Ecco, è successo. Siamo in un cul de sac. E dobbiamo uscirne.
E non è il momento di rivalse, perché il momento è grave.
Mi auguravo soprattutto che ci fosse un governo possibile. In questo momento è possibile solo un governino. Difficile immaginare che vi sia una convergenza programmatica di lungo periodo con le altre forze presenti in Parlamento, se non su pochi, pochissimi temi.
E quanto al M5S, valeva la pena confrontarsi quando ce n’è stata occasione (ampia rassegna qui): ora suona parecchio strumentale e francamente difficile da comporre sulle questioni di fondo che un governo deve interpretare. Certe istanze, come si dice in un politichese che oggi sembra ancora più vetusto, avremmo dovuto intercettarle anni fa. E invece le abbiamo lasciate correre.

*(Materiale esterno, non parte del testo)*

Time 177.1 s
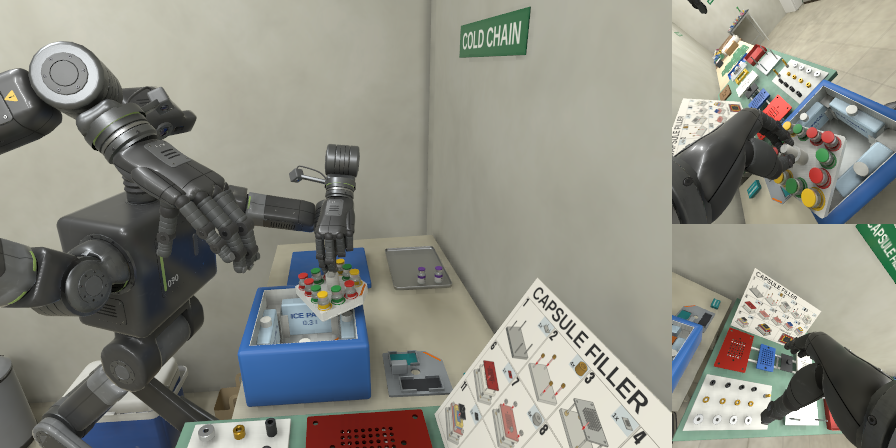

Quello che mi chiedo, però, è se abbiamo voglia di fare le cose bene e di analizzare compiutamente un voto che è una tempesta perfetta, perché fa risaltare, come sotto lampi abbacinanti, le contraddizioni di ciascuno.
E solo assumendo fino in fondo il risultato di ieri, che ci consegna all’incertezza più certa che ci potesse essere. Che era esattamente quello che temevo. Ma da questo «purtroppo» dobbiamo provare a ripartire.